A newer method developed at Johns Hopkins, called the Martin/Hopkins equation, correctly classified 89.6% of patients’ LDL values in a study comparing 23 different formulas. The older Friedewald method correctly classified 83.2%. The difference matters most for people at the extremes, those with high triglycerides or very low LDL, where the older formula tends to underestimate the real number. If your triglycerides are elevated and your LDL looks reassuringly low on a standard panel, the actual value could be higher than reported. Some labs now use the newer calculation, but not all do.

Direct LDL measurement, where the lab measures LDL itself rather than calculating it, is available but typically reserved for situations where accuracy is critical, such as when levels are unusually low on treatment.

Non-HDL Cholesterol: A Broader Picture

Your cholesterol panel also includes a number called non-HDL cholesterol, which is simply your total cholesterol minus your HDL. This captures not just LDL but all the other cholesterol-carrying particles that contribute to artery disease. Non-HDL cholesterol is increasingly considered a better predictor of cardiovascular risk than LDL alone, because it accounts for residual risk that remains even after LDL is well controlled.

The general rule: your non-HDL target should be no more than 30 mg/dL above your LDL target. So if your LDL goal is below 100, your non-HDL should be below 130. If your doctor has set an LDL goal of below 70, your non-HDL target is below 100. For children and teens, non-HDL below 120 mg/dL is considered healthy.

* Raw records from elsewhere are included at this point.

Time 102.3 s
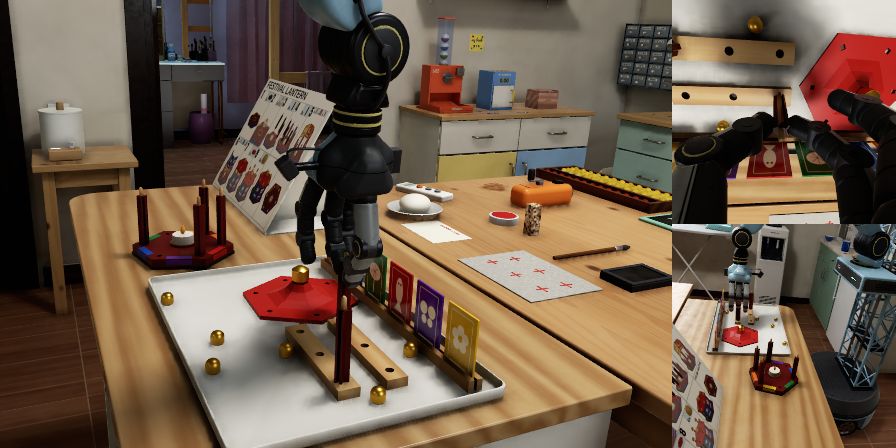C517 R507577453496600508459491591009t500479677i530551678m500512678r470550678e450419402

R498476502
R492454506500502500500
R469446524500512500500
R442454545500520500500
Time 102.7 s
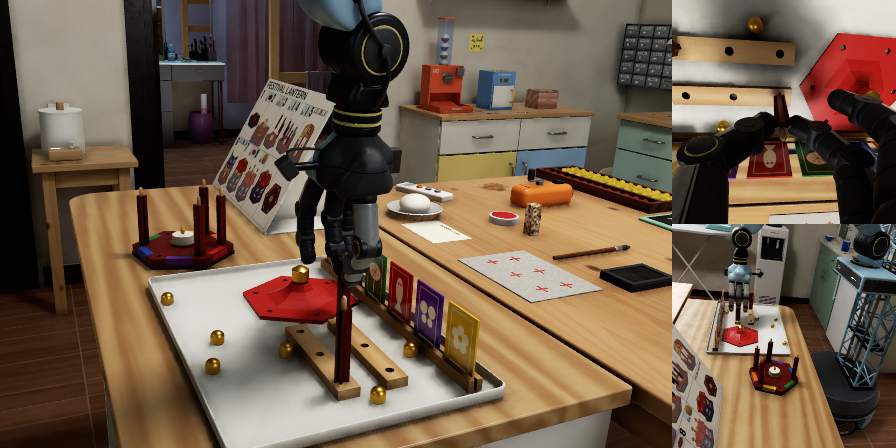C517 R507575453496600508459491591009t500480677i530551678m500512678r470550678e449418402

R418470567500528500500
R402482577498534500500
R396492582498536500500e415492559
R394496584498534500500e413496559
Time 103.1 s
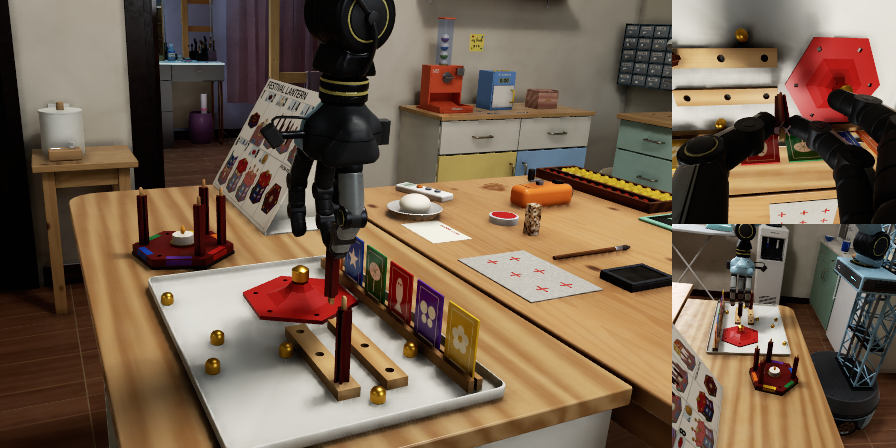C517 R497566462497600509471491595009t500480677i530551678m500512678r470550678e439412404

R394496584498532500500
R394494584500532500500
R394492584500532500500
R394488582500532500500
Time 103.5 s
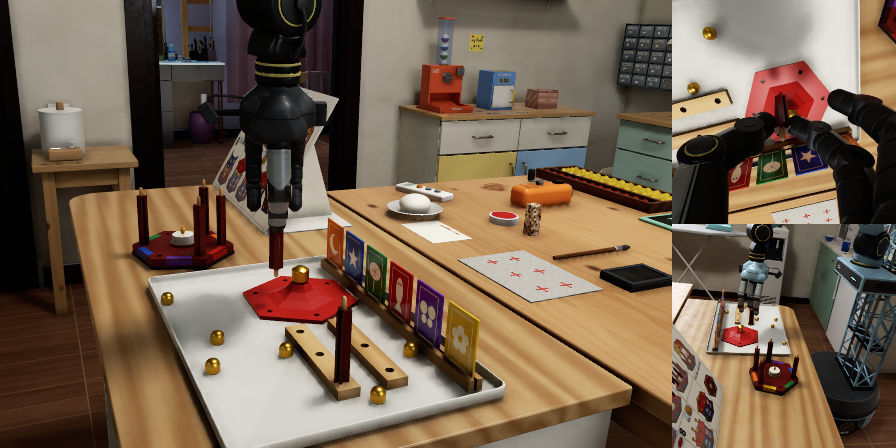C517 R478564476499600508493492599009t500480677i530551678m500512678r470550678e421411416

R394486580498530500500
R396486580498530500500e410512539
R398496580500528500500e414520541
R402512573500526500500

When Treatment Comes Into Play

An LDL level alone doesn’t determine whether you need medication. The decision factors in your overall 10-year cardiovascular risk, which accounts for age, blood pressure, smoking status, and diabetes alongside cholesterol numbers. The U.S. Preventive Services Task Force recommends statin therapy for adults aged 40 to 75 who have at least one cardiovascular risk factor and a 10-year event risk of 10% or greater. For those with a 7.5% to 10% risk, statins are selectively offered based on individual circumstances.

The exception is an LDL at or above 190 mg/dL. At that level, treatment is recommended regardless of calculated risk, because the cholesterol elevation itself signals very high danger, sometimes caused by a genetic condition called familial hypercholesterolemia. For adults with this level and no existing heart disease, the goal is to bring LDL below 100 mg/dL. If heart disease is already present, the target drops to below 55 mg/dL.

For children and teens, medication is generally considered only when LDL exceeds 190 mg/dL despite six months of dietary changes, or above 160 mg/dL if other risk factors for heart disease are present.